Did you know that almost half of the food Aussies eat every day is ultra-processed? Yep, that’s a lot! But what exactly does “ultra-processed” mean, and why does it matter for health? Let’s break it down using the NOVA food classification system.
The NOVA Classification System
The NOVA system categorises foods into four groups based on their level of processing:
Group 1: Unprocessed or Minimally Processed Foods
These foods are in their natural state or have undergone minimal processing. These are basic foods that you could eat straight away – like fruits, and vegetables, or require minimal processing to make them more palatable - like nuts that need the shell removed, or ground herbs and spices.
Group 2: Processed Culinary Ingredients
These are substances derived from group 1 foods that are used in cooking to enhance flavour and texture. Common examples include oils, sugar, honey, and syrups like maple syrup.
Group 3: Processed Foods
This category includes foods that have undergone traditional processing methods such as canning, bottling, fermenting, or salting to extend their shelf life. Examples include canned fruits, tomato paste, cheese, salted fish, and simple breads with minimal ingredients—foods that have been around for generations and could be made in a home kitchen.
Group 4: Ultra-Processed Foods (UPFs)
UPFs are industrially produced formulations that contain additives and ingredients not commonly found in home kitchens. These foods are engineered for long shelf life and hyper-palatable flavours. Examples include biscuits, ice-cream, frozen desserts, preserved, or crumbed meats and fish, instant noodles, margarine, breakfast cereals, energy drinks, and sugar-sweetened beverages.
Does consuming UPFs affect your health?
Given that half the total energy intake in a typical Australian dietary pattern now comes from foods in NOVA group four – Ultra Processed Foods – you have to ask what affect it has on the health of Australians?

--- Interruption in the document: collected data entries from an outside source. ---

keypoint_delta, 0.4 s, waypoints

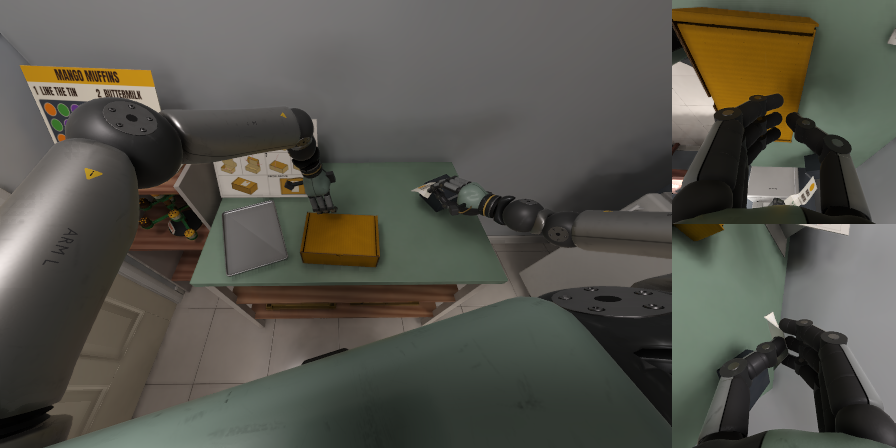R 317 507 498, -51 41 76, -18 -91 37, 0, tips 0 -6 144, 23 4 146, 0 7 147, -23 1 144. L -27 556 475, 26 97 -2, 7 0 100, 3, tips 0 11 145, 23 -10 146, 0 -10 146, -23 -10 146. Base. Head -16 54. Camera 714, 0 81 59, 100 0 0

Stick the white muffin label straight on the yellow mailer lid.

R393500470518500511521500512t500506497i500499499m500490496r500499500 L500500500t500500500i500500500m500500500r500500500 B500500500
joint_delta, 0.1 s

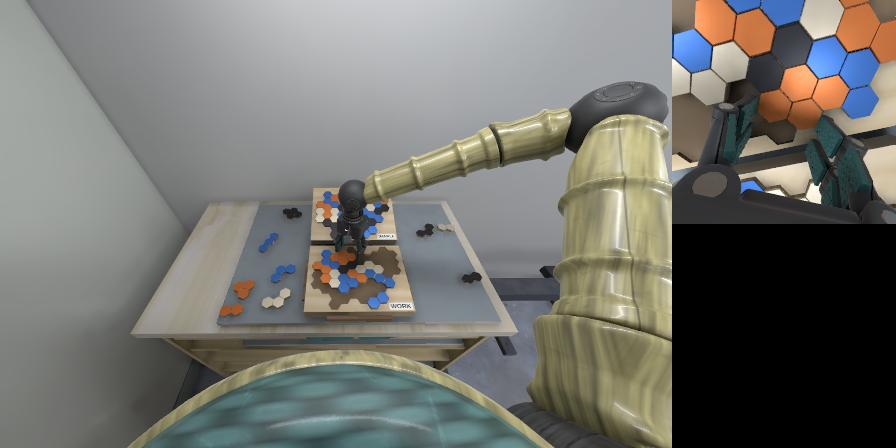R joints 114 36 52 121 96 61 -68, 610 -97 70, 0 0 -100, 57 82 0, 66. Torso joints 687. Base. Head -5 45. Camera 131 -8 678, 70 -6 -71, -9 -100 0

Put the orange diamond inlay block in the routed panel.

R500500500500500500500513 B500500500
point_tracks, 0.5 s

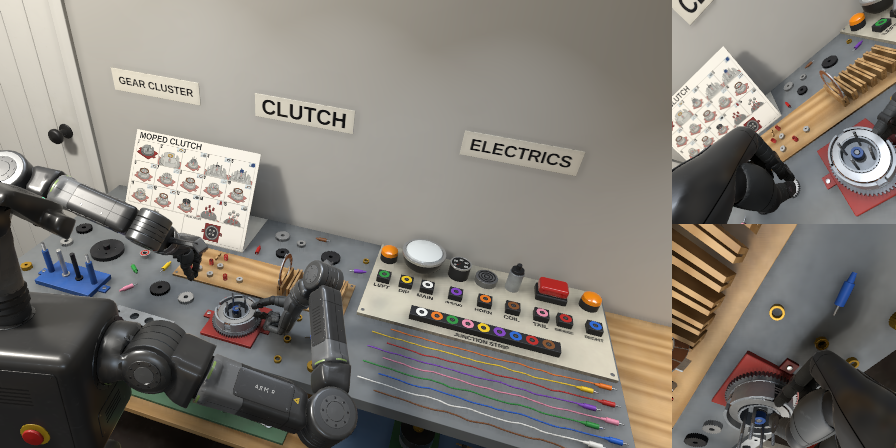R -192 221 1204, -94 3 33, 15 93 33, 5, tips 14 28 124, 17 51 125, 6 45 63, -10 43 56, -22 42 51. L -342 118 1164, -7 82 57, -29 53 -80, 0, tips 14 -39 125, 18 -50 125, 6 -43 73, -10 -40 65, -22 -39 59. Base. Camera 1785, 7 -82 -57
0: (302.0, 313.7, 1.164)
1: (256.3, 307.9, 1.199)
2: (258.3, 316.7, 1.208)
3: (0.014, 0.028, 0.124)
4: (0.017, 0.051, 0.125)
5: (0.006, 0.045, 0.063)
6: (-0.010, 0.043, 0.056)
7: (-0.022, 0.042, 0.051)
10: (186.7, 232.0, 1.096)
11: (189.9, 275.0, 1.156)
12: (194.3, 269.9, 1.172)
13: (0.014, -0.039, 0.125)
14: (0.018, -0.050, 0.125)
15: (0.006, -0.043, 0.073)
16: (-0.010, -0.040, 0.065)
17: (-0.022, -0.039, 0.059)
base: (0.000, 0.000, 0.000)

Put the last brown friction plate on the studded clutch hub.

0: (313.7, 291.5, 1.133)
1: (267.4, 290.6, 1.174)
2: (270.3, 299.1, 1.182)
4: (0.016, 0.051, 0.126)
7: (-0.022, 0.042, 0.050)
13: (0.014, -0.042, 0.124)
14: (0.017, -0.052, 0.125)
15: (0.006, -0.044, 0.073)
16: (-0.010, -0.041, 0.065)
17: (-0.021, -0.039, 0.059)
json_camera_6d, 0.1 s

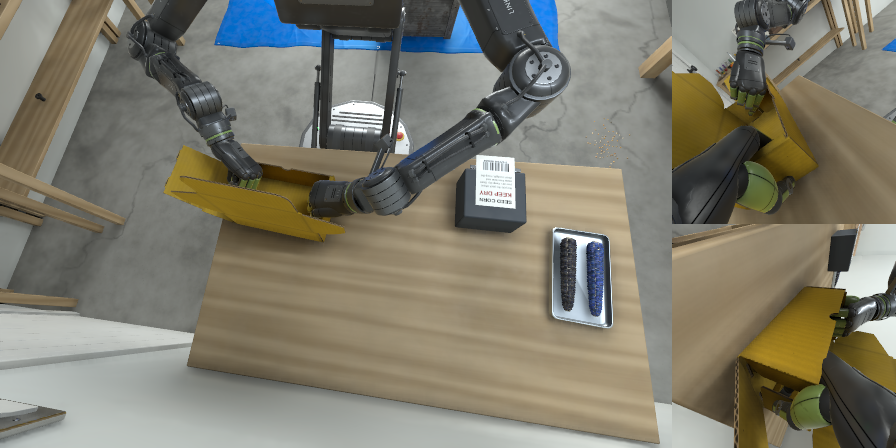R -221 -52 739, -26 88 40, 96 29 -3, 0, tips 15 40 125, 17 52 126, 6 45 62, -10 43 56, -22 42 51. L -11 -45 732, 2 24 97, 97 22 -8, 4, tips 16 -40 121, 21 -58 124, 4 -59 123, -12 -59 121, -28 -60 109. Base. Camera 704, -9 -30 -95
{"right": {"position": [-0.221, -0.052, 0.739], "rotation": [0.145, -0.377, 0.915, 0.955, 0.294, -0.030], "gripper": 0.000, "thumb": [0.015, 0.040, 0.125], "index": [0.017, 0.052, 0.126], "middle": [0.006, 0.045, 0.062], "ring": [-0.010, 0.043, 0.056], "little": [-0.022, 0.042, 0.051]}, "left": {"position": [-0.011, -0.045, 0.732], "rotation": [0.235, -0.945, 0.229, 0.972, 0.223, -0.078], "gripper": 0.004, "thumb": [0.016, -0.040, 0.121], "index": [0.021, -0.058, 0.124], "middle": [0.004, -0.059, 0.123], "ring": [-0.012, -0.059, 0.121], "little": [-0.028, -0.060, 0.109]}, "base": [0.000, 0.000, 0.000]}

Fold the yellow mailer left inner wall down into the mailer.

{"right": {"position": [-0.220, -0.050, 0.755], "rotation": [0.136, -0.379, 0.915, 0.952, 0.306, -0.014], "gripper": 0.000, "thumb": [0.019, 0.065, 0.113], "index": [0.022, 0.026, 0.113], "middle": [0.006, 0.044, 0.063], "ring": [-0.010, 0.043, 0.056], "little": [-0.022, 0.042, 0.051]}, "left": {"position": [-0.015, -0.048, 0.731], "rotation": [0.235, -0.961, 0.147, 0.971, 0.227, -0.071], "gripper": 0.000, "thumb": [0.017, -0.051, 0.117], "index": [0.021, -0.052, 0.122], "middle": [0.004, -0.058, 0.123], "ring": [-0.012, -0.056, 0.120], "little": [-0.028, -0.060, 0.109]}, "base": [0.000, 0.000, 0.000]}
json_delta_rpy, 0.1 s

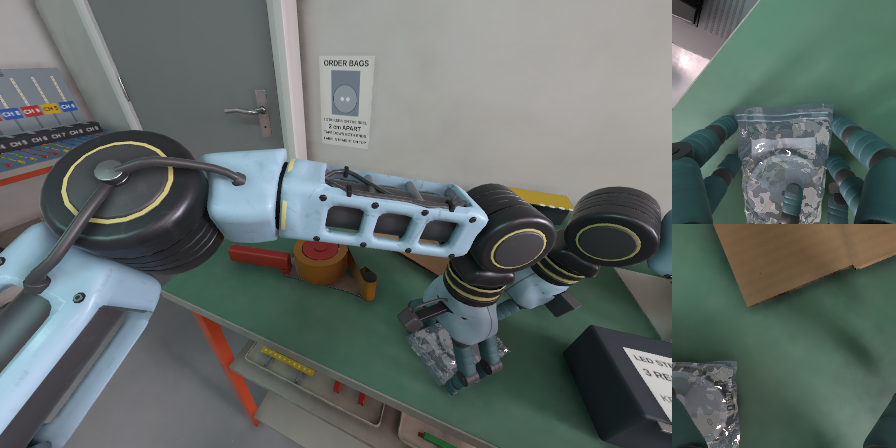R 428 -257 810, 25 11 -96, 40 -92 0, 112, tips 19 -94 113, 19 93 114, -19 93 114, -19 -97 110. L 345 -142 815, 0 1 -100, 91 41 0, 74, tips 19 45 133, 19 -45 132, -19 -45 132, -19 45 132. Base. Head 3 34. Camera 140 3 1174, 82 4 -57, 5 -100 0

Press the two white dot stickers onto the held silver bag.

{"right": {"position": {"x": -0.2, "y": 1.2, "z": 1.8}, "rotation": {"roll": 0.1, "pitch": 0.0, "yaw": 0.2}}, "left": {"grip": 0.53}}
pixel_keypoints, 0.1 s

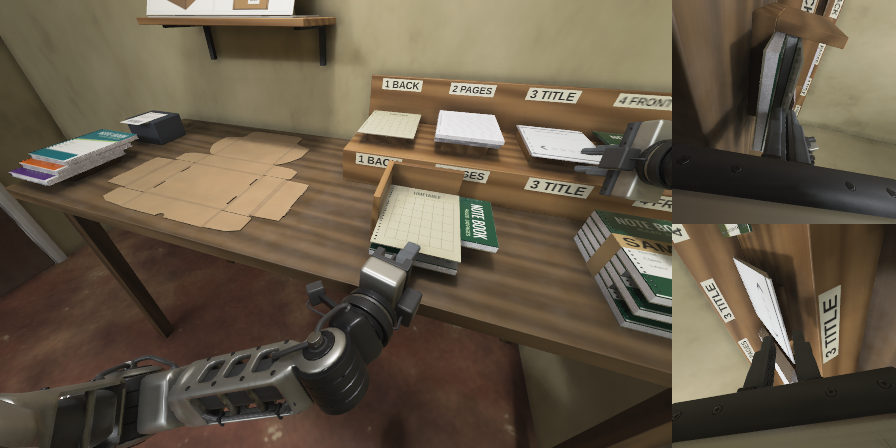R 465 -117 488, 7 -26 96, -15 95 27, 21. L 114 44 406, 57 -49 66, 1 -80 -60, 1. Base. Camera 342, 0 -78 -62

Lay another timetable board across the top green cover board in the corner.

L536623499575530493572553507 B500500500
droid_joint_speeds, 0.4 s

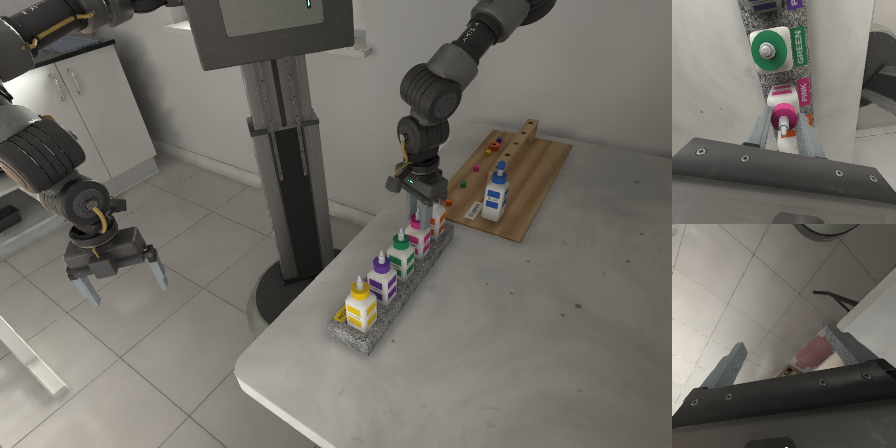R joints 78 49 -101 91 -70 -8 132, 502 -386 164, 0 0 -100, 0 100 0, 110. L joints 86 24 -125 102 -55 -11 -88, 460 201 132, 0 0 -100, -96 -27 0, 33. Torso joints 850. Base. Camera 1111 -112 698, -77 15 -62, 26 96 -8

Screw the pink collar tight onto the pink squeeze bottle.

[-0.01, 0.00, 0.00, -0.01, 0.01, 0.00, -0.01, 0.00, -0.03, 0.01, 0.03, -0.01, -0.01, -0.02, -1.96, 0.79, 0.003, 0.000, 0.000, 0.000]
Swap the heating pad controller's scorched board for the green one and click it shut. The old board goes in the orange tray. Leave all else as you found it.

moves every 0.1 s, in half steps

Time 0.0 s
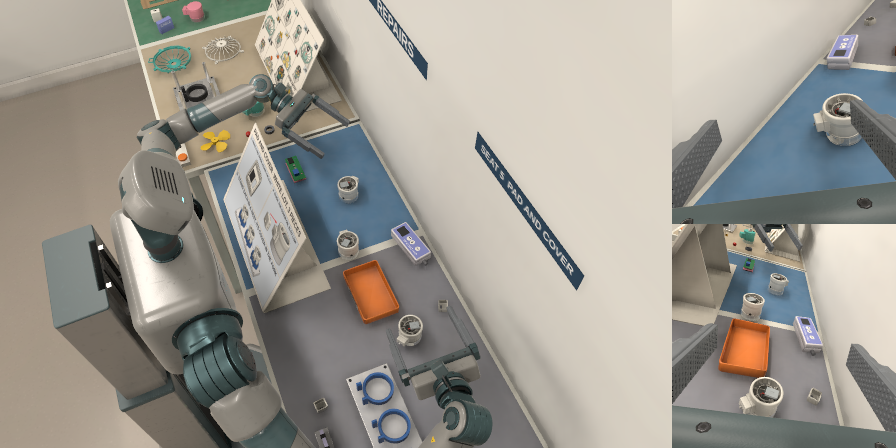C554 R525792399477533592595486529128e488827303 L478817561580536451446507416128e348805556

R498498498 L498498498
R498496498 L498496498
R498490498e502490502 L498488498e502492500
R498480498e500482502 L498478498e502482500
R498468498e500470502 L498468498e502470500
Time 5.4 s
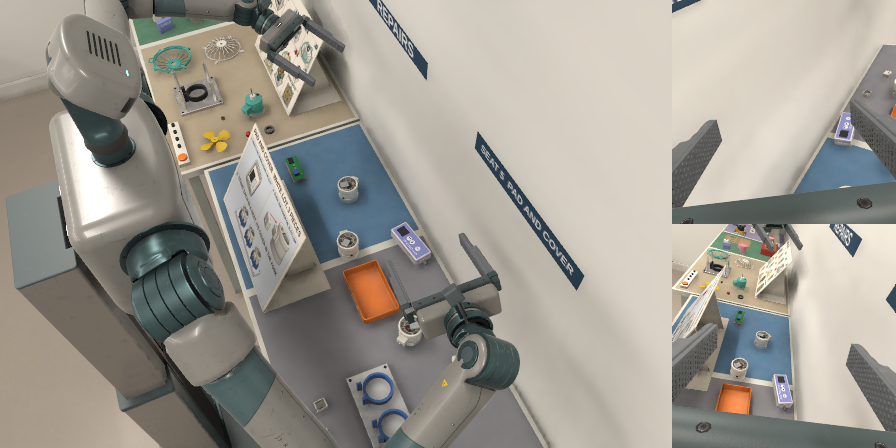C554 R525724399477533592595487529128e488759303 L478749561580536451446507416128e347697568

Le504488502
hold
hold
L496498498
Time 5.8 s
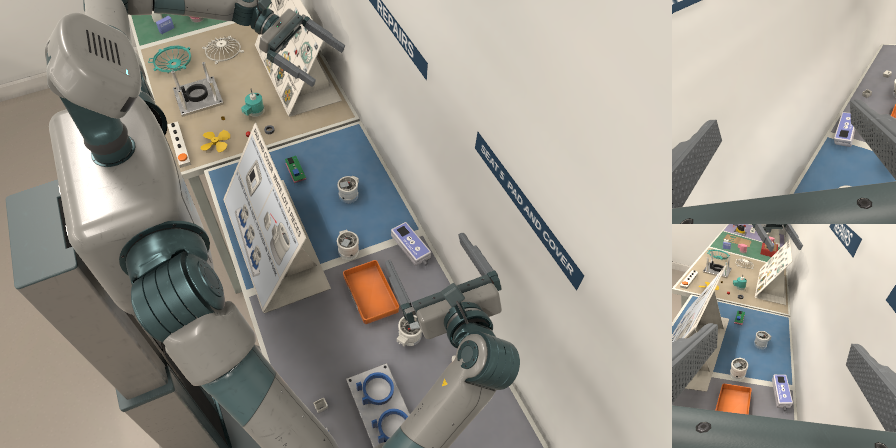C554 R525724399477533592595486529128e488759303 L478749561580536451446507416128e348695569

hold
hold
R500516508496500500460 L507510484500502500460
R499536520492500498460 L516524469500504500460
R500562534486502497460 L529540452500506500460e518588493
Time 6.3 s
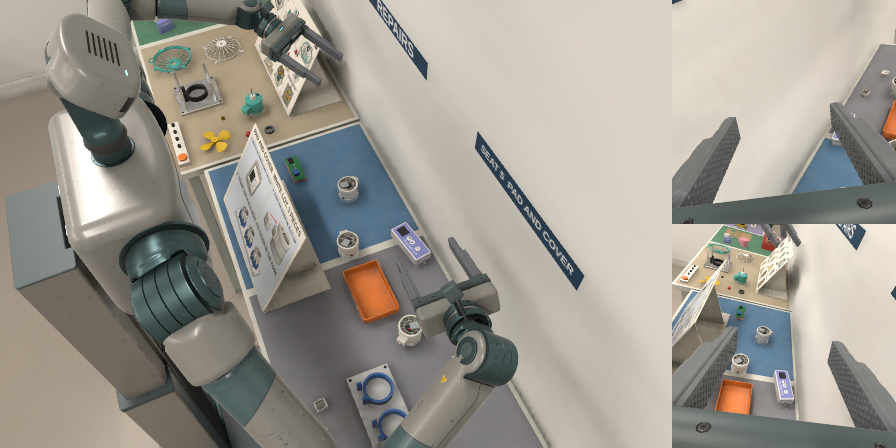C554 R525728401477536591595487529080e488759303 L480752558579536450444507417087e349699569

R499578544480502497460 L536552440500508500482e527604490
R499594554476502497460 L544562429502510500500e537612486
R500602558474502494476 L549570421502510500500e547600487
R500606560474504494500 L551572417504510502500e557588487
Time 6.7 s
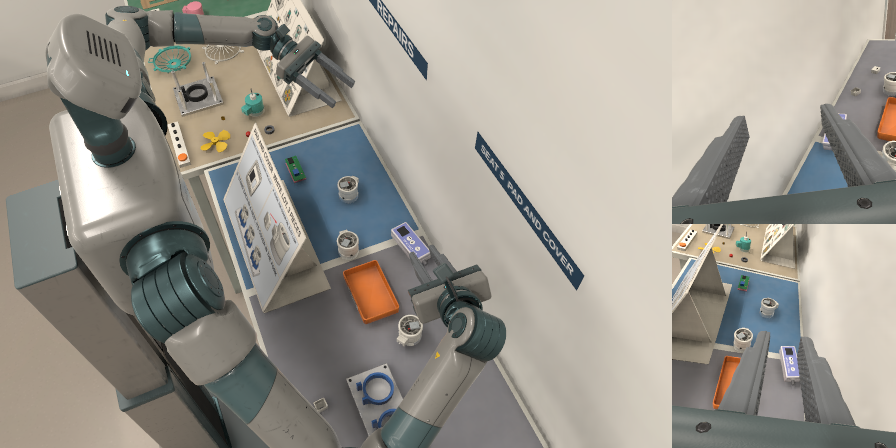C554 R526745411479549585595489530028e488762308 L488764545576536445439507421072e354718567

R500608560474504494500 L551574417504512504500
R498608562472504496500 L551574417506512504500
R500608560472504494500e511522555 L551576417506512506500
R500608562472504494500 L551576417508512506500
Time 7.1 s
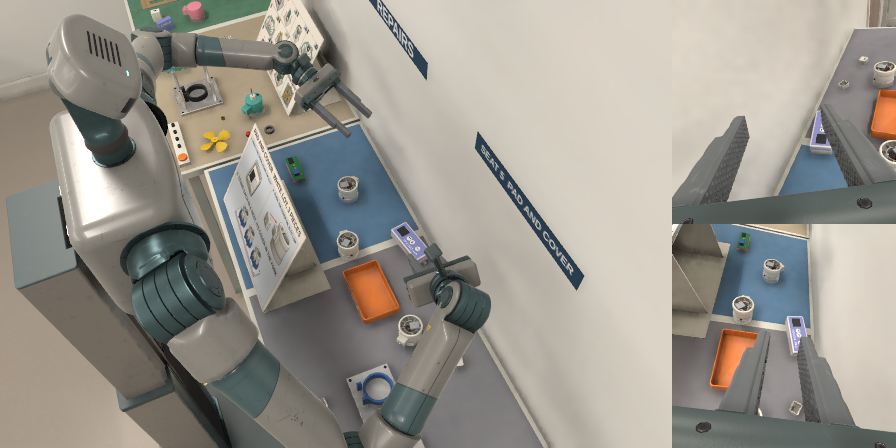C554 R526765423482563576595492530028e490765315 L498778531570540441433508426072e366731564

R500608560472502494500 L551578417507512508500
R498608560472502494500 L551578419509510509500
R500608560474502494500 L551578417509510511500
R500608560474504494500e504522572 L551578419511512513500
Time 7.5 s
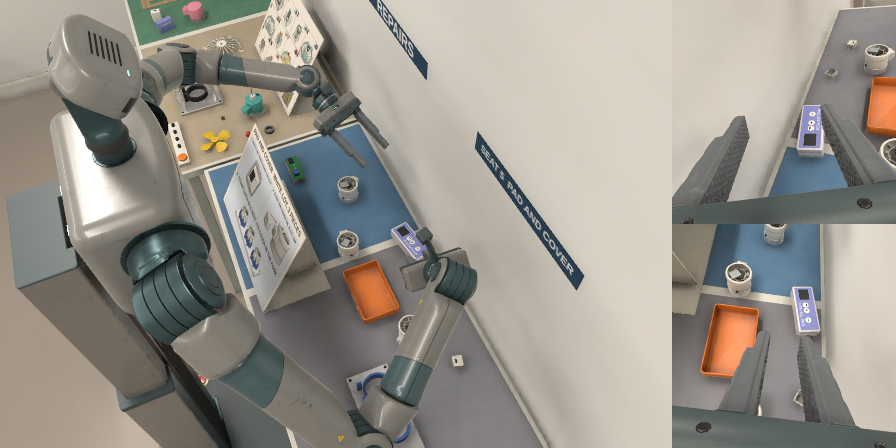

Numerous studies have found an association between high consumption of UPFs with risk of developing obesity and other chronic health conditions, including high blood pressure, type 2 diabetes, and heart disease.
Why Whole Foods Matter
Let's think of your digestive system like a campfire! Whole foods—like fruits, veggies, and whole grains—are like thick logs. They burn slow and steady, giving you lasting energy. Ultra-processed foods are more like crumpled paper—quick to ignite, but gone in a flash. They leave you feeling hungry and reaching for more.

That’s why a little planning goes a long way! UPFs often sneak into your daily meals and snacks out of convenience—like when you have no lunch prepped, or you need a 3pm snack, or are scrambling for something to throw in the kid's lunchboxes! Pre-packaged foods are too easy to grab – but small swaps can make a big difference! Plan to spend some time in the kitchen, getting a bit creative and making some recipes and snacks from NMNT – muffins, fritters, scrolls, brownies –enjoy some right away, and freeze the rest – and then you’ve got stacks of snacks on hand!
By focusing on whole foods and making small, sustainable changes, you can improve your diet quality, improve your health, and fuel the household better, feel better and think better in the process!